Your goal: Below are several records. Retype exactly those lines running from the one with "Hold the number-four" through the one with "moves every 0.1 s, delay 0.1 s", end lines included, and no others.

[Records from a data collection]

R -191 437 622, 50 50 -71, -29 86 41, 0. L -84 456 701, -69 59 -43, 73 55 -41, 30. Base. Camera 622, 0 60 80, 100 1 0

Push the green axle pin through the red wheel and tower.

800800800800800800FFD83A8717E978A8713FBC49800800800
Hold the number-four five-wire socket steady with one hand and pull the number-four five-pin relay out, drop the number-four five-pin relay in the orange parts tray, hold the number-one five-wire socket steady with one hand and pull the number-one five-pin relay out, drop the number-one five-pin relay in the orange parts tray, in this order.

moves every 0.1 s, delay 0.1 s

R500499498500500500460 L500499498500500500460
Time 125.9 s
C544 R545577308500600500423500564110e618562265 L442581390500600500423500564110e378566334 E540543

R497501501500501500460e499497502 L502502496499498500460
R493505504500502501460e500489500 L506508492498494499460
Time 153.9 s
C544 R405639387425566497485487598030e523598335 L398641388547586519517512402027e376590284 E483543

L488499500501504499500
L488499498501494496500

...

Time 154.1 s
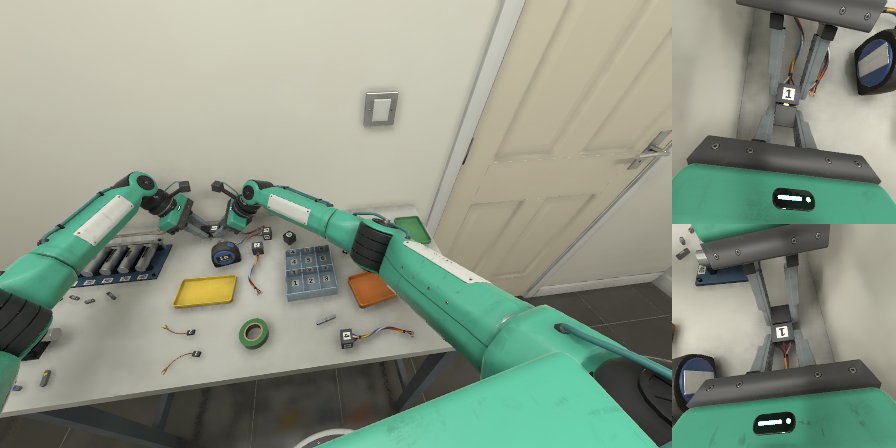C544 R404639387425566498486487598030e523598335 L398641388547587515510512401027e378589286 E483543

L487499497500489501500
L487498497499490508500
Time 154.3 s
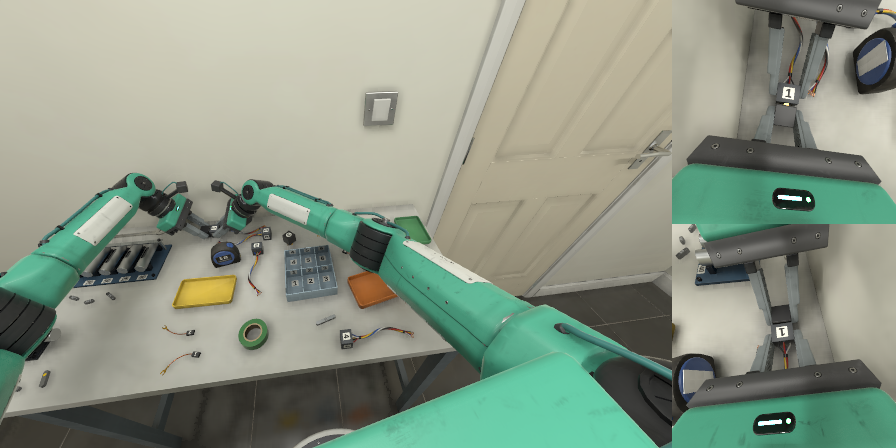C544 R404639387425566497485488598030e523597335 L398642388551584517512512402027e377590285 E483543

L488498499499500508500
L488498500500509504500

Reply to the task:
Hold the number-four five-wire socket steady with one hand and pull the number-four five-pin relay out, drop the number-four five-pin relay in the orange parts tray, hold the number-one five-wire socket steady with one hand and pull the number-one five-pin relay out, drop the number-one five-pin relay in the orange parts tray, in this order.

moves every 0.1 s, delay 0.1 s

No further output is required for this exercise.